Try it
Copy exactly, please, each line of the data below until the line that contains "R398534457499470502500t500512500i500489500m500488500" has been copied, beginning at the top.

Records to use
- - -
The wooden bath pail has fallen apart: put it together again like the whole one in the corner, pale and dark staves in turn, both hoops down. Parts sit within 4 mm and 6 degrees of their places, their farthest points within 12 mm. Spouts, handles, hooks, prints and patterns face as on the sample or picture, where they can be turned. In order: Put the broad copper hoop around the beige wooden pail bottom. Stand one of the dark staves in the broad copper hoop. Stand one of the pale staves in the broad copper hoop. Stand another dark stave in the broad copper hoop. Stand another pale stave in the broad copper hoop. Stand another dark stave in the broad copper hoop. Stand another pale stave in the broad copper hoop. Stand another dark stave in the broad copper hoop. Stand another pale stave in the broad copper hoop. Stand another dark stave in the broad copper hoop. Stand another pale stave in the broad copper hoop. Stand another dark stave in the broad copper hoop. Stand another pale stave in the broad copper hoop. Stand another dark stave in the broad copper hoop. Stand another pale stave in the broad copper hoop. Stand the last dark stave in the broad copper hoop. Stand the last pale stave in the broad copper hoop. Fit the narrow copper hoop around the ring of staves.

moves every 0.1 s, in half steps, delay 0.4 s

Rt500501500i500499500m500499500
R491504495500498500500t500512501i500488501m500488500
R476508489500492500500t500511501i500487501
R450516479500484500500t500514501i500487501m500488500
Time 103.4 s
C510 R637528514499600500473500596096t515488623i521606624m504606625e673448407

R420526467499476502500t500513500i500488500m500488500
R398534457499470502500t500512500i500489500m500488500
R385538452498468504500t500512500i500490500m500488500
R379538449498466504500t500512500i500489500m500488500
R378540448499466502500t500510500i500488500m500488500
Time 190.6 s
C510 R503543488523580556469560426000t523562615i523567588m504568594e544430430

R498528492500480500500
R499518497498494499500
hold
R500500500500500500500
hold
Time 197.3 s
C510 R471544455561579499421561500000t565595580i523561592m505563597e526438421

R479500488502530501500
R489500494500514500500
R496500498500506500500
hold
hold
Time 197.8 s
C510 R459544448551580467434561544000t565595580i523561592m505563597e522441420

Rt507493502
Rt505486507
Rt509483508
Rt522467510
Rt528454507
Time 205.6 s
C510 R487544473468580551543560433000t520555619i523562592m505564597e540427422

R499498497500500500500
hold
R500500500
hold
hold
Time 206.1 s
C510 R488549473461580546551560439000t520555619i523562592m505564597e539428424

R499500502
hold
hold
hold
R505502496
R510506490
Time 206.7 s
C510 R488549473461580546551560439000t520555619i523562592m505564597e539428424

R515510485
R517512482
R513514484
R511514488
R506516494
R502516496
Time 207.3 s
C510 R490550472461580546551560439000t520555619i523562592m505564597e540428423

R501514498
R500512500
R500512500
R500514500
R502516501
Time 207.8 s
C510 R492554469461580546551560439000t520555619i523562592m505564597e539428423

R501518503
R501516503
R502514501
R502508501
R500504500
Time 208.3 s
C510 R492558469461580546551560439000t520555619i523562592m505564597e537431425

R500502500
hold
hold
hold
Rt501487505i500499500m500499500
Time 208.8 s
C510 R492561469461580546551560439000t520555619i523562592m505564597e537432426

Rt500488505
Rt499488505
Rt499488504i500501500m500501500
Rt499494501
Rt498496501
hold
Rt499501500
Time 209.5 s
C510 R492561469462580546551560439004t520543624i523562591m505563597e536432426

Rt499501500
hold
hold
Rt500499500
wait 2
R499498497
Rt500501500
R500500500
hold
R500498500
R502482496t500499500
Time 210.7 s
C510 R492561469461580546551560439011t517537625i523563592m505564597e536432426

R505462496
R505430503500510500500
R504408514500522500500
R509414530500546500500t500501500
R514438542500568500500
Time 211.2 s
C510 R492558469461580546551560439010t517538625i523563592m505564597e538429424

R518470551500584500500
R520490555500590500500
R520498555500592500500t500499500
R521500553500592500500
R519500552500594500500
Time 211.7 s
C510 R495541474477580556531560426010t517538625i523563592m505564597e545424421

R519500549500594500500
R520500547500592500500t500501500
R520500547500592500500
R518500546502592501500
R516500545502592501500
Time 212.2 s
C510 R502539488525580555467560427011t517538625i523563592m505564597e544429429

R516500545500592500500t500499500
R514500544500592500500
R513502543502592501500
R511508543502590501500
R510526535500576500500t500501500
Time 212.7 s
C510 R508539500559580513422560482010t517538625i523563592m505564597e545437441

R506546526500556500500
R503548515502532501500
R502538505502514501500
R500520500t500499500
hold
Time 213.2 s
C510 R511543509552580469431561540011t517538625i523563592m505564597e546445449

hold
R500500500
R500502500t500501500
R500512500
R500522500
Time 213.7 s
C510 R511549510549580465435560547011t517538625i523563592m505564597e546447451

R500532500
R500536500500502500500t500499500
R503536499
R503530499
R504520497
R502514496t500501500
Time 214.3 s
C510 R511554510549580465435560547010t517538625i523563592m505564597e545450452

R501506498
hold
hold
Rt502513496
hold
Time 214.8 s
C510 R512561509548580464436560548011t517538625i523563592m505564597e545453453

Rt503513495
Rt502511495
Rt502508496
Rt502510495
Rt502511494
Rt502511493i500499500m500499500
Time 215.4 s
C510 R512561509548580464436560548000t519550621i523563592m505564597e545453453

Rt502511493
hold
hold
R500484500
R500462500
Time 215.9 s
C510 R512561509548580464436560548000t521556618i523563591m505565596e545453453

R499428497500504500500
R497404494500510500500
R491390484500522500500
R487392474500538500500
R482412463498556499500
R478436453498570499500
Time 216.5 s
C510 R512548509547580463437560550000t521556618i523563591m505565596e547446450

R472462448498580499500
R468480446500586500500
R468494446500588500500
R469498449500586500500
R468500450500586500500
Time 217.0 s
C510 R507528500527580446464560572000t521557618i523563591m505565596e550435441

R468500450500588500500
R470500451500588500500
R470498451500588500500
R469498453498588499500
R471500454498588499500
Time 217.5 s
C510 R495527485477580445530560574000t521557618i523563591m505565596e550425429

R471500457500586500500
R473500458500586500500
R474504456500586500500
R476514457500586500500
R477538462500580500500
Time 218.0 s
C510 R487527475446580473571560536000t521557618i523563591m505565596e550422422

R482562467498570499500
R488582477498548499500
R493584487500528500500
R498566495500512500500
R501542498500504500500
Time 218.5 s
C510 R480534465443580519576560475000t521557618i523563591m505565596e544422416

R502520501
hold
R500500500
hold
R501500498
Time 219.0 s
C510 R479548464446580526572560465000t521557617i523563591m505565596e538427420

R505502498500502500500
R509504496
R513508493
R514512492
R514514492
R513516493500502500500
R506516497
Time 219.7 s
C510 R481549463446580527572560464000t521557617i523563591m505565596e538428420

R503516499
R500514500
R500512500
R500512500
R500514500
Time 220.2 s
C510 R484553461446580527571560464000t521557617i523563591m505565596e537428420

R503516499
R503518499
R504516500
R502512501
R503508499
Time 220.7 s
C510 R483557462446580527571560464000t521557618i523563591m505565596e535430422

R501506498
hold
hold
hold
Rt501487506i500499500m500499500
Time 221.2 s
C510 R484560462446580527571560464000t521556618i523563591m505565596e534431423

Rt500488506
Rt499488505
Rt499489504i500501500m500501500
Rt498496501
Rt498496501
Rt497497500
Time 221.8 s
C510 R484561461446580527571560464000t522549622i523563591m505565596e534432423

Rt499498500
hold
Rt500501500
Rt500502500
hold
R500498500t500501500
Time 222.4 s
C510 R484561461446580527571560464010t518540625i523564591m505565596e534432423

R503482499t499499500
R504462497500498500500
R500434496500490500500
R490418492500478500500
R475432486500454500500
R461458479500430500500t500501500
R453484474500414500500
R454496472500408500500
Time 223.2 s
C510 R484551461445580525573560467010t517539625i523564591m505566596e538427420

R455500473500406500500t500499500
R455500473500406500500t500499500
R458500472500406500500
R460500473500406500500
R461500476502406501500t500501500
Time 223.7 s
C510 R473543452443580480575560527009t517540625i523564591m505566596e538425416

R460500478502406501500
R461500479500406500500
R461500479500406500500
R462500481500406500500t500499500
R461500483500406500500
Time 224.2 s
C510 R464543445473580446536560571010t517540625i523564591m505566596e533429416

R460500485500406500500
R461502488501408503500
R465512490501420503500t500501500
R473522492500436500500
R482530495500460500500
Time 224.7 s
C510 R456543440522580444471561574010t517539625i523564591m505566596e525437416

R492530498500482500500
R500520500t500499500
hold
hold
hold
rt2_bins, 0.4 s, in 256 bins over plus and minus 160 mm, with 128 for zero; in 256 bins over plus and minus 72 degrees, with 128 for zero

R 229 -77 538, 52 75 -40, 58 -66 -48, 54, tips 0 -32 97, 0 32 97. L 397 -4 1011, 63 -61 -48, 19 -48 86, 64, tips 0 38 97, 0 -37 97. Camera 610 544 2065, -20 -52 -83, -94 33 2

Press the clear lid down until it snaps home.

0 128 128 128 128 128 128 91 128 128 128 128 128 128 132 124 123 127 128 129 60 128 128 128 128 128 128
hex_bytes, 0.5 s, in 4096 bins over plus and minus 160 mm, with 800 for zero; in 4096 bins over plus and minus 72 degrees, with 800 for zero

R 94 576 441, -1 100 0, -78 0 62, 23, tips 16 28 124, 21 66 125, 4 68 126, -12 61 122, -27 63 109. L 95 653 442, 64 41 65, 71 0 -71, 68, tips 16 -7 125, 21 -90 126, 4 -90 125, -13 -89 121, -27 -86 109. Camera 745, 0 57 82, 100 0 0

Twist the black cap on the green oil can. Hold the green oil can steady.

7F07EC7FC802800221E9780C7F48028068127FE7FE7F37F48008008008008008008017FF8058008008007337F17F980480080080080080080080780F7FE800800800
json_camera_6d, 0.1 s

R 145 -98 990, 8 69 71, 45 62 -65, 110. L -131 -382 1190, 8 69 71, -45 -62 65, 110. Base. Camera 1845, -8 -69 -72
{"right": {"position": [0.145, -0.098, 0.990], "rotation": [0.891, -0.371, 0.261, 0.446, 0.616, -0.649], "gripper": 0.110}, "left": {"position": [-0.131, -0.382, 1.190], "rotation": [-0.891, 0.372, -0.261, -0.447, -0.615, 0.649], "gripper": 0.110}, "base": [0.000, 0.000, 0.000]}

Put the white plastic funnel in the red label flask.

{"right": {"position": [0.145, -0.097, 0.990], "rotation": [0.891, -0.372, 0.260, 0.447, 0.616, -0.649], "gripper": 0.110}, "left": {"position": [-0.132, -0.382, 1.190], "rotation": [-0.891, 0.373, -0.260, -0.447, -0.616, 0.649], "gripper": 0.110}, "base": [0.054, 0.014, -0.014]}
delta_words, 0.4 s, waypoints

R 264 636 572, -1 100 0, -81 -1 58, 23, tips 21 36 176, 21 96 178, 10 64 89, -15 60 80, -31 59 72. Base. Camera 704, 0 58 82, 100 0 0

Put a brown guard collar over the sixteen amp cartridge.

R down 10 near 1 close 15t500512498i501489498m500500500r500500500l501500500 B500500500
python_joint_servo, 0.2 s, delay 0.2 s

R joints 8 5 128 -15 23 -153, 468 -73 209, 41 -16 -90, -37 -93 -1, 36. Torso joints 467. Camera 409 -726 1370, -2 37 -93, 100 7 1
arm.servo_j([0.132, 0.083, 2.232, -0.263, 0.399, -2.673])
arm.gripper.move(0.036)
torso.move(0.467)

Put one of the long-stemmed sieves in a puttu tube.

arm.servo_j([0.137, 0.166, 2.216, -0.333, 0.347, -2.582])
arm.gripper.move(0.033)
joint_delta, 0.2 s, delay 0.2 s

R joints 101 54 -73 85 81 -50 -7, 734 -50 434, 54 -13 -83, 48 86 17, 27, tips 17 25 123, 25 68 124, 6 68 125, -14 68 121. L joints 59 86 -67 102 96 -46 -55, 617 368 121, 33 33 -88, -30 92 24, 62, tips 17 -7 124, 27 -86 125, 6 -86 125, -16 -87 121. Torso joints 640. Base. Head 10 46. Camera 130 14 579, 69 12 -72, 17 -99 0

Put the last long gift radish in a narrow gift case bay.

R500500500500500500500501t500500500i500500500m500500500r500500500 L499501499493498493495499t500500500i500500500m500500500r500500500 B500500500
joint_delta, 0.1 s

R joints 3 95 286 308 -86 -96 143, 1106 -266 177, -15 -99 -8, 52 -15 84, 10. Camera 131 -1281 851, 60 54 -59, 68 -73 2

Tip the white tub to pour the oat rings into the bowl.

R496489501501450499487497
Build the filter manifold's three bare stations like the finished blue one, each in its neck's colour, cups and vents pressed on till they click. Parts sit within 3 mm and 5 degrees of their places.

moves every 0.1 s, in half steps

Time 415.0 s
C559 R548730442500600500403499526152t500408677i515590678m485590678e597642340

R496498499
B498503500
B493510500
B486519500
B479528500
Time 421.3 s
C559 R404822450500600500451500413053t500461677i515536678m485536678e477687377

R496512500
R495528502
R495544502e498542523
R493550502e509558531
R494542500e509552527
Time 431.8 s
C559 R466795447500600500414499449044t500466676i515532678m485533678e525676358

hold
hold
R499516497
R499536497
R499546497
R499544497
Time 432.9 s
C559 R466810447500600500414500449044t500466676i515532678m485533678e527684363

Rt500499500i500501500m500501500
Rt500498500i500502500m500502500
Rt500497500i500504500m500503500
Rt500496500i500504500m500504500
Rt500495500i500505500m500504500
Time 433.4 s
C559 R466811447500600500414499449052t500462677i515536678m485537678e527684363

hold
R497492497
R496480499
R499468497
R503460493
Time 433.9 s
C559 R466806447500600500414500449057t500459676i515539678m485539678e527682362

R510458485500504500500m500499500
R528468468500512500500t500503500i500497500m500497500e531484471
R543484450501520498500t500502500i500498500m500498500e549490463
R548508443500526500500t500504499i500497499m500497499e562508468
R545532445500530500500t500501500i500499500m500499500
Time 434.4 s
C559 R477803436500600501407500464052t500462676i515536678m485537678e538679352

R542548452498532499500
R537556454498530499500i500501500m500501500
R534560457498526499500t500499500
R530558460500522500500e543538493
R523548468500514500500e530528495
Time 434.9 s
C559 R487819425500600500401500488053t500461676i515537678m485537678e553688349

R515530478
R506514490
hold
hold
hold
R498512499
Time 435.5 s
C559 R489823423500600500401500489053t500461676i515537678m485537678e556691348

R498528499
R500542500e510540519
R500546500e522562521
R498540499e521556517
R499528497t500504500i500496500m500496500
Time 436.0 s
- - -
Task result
The wooden bath pail has fallen apart: put it together again like the whole one in the corner, pale and dark staves in turn, both hoops down. Parts sit within 4 mm and 6 degrees of their places, their farthest points within 12 mm. Spouts, handles, hooks, prints and patterns face as on the sample or picture, where they can be turned. In order: Put the broad copper hoop around the beige wooden pail bottom. Stand one of the dark staves in the broad copper hoop. Stand one of the pale staves in the broad copper hoop. Stand another dark stave in the broad copper hoop. Stand another pale stave in the broad copper hoop. Stand another dark stave in the broad copper hoop. Stand another pale stave in the broad copper hoop. Stand another dark stave in the broad copper hoop. Stand another pale stave in the broad copper hoop. Stand another dark stave in the broad copper hoop. Stand another pale stave in the broad copper hoop. Stand another dark stave in the broad copper hoop. Stand another pale stave in the broad copper hoop. Stand another dark stave in the broad copper hoop. Stand another pale stave in the broad copper hoop. Stand the last dark stave in the broad copper hoop. Stand the last pale stave in the broad copper hoop. Fit the narrow copper hoop around the ring of staves.

moves every 0.1 s, in half steps, delay 0.4 s

Rt500501500i500499500m500499500
R491504495500498500500t500512501i500488501m500488500
R476508489500492500500t500511501i500487501
R450516479500484500500t500514501i500487501m500488500
Time 103.4 s
C510 R637528514499600500473500596096t515488623i521606624m504606625e673448407

R420526467499476502500t500513500i500488500m500488500
R398534457499470502500t500512500i500489500m500488500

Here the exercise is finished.